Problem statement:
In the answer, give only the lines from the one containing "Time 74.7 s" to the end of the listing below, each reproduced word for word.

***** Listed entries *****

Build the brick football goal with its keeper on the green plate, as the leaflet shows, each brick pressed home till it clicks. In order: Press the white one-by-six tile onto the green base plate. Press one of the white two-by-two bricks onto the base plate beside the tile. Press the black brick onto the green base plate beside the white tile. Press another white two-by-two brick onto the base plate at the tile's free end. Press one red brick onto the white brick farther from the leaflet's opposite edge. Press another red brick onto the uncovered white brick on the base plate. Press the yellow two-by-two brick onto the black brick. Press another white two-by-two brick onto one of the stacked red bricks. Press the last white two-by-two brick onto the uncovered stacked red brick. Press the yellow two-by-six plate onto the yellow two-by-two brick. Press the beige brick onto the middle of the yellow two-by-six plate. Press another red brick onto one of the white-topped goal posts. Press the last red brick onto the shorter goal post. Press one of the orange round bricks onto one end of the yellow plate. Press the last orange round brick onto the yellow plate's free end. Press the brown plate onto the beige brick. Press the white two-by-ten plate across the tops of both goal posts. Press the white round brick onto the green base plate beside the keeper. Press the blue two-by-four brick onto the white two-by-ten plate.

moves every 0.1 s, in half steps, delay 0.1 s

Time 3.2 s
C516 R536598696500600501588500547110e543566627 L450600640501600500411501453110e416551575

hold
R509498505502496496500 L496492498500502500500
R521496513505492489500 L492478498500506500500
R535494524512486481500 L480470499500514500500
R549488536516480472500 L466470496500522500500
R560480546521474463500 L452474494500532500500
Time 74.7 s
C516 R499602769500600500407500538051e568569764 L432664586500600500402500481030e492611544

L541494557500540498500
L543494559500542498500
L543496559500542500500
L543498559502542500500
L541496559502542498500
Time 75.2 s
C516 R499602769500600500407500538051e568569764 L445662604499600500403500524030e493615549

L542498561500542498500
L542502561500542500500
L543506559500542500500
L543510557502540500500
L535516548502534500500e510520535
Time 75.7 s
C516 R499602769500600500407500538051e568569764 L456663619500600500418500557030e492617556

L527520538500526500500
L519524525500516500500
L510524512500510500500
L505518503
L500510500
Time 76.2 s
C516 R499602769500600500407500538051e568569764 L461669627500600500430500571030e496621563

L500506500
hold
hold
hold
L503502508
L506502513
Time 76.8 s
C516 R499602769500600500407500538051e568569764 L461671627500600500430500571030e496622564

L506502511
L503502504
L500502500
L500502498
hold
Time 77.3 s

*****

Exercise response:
Time 74.7 s
C516 R499602769500600500407500538051e568569764 L432664586500600500402500481030e492611544

L541494557500540498500
L543494559500542498500
L543496559500542500500
L543498559502542500500
L541496559502542498500
Time 75.2 s
C516 R499602769500600500407500538051e568569764 L445662604499600500403500524030e493615549

L542498561500542498500
L542502561500542500500
L543506559500542500500
L543510557502540500500
L535516548502534500500e510520535
Time 75.7 s
C516 R499602769500600500407500538051e568569764 L456663619500600500418500557030e492617556

L527520538500526500500
L519524525500516500500
L510524512500510500500
L505518503
L500510500
Time 76.2 s
C516 R499602769500600500407500538051e568569764 L461669627500600500430500571030e496621563

L500506500
hold
hold
hold
L503502508
L506502513
Time 76.8 s
C516 R499602769500600500407500538051e568569764 L461671627500600500430500571030e496622564

L506502511
L503502504
L500502500
L500502498
hold
Time 77.3 s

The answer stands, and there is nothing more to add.